La próxima semana, el mundo conocerá al nuevo presidente norteamericano. Hombre o mujer, sus decisiones alcanzarán,  en  medidas diferentes,  los confines del mundo.  El liderazgo económico, militar, y político, de quienes sus críticos llaman “Imperio capitalista”, “Opresores de occidente”, y  “Saqueadores del tercer mundo”,  y sus afines les tienen como   “Cuna de la democracia”  y  “Tierra de las oportunidades”, es incuestionable.  También es incuestionable que profesan culto y respeto a sus   instituciones y se rigen por las  leyes. 

Sea cual sea la opinión que de ellos se tenga, o el adjetivo que mejor les acomode, “el mundo se prepara asustado para la decisión USA”, como escribiera a manera de titular el prestigioso periodista español Graciano Palomo. En esa nación, cuya influencia se desparrama por todo el planeta, no se recuerdan  elecciones y  candidatos tan singulares, ni resultados tan imprevisibles.

Los dos principales partidos del sistema, ya desde los inicios de la contienda electoral, mostraron lo sabido: organizaciones desgastadas  estructural, ideológica, y moralmente. En consecuencia, no tuvieron más opciones que escoger candidatos cuyos índices de credibilidad se encuentran entre los más bajos en la historia de ese país. No les quedó otro remedio. Un astuto billonario establecido como “celebrity”, y una brillante y veterana  política desgastada y cuestionada por cohecho.

Aparte de la insulsez, puerilidad y dramatismo demagógica de las propuestas de cada aspirante – planificadas para digestión y engatusamiento de  las multitudes –  y el cuestionamiento ético y caracterológico de ambos, salieron a flote lacras, prejuicios y hostilidades, hasta ahora disimuladas. De igual manera, queda claro el desencanto con el actual ejercicio capitalista, que margina y arranca esperanzas a numerosos ciudadanos que esperan cumplir  el “sueño americano”.

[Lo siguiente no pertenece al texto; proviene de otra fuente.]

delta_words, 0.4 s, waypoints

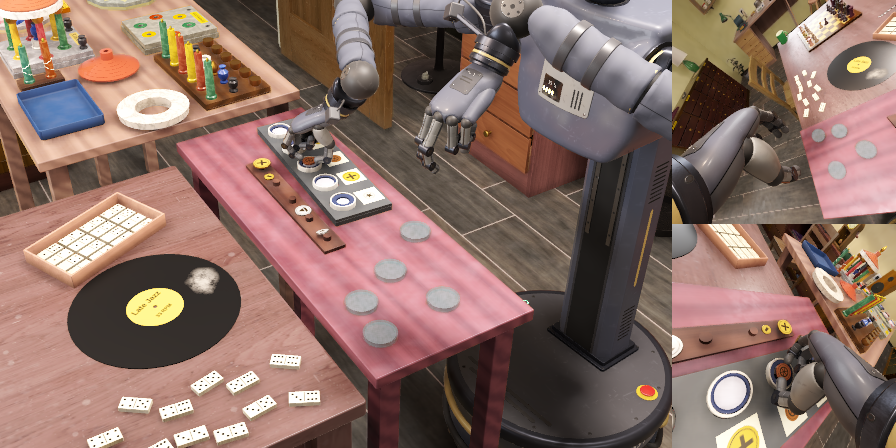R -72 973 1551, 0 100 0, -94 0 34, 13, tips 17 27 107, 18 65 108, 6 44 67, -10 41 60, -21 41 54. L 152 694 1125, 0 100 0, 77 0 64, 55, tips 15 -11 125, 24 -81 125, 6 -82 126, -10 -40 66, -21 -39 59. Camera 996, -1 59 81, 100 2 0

El que ambos fueran seleccionados es una triste atipia, pues la rigurosa selección de aquellos que aspiran al servicio público había sido una tradición incólume entre los norteamericanos. Es aberrante que políticos de fardos tan negativos hubiesen podido colarse en la boleta presidencial. Recuerdo el fracaso de dos aspirantes señeros a la presidencia estadounidense,  uno,  por llorar en público, y el otro, luego de  conocerse su enfermedad depresiva. Ed Muskie, el primero, y Michael Dukakis, el segundo. Sin duda, el colador era más fino entonces que ahora.

El mundo, y parte del electorado, rezan sin entusiasmo por el triunfo de Hillary Clinton.  Paradójicamente, siendo demócrata, se percibe como continuadora del status quo, conservadora, moderada, y capaz de continuar la recuperación económica emprendida por Barack Obama. Es la preferida de sensatos, educados, y de todo aquel que ve en Donald Trump un improvisador desaforado, capaz de hacer un desorden de “padre y señor nuestro”. Quienes creen en las propuestas de este último,  irrealizables  y  pasionales, esperan entusiasmados que  triunfe el “redentor”.

De ganar la candidata demócrata, se teme a la furia vengadora del magnate inmobiliario, quien, herido en su narcisismo, pudiera intentar llevarla ante los tribunales y desestabilizar el aparato gubernamental.

Frente a tanto pesimismo, temores, y augurios catastróficos, tranquiliza el recordar que se  encuentran vigilantes ese conjunto de instituciones, organizaciones y, sobre todo, esos jefes que quitan y ponen dentro del “Gigante del norte”: los dueños del capital. Ellos actúan siempre, y seguirán haciéndolo, como estabilizadores de naves transatlánticas, diseñados para amortiguar zarandeos excesivos y prevenir mareos. A partir del próximo miércoles, estarán atentos y evitarán cualquier desafuero presidencial que les sea inconveniente. Encarrilarán a cualquier descarrilado.

No importa cuán taimada sea Hillary o desquiciado Donald, siempre prevalecerán en Norteamérica las instituciones y el poder del dinero.  El nuevo presidente traerá chubascos pero no tempestades.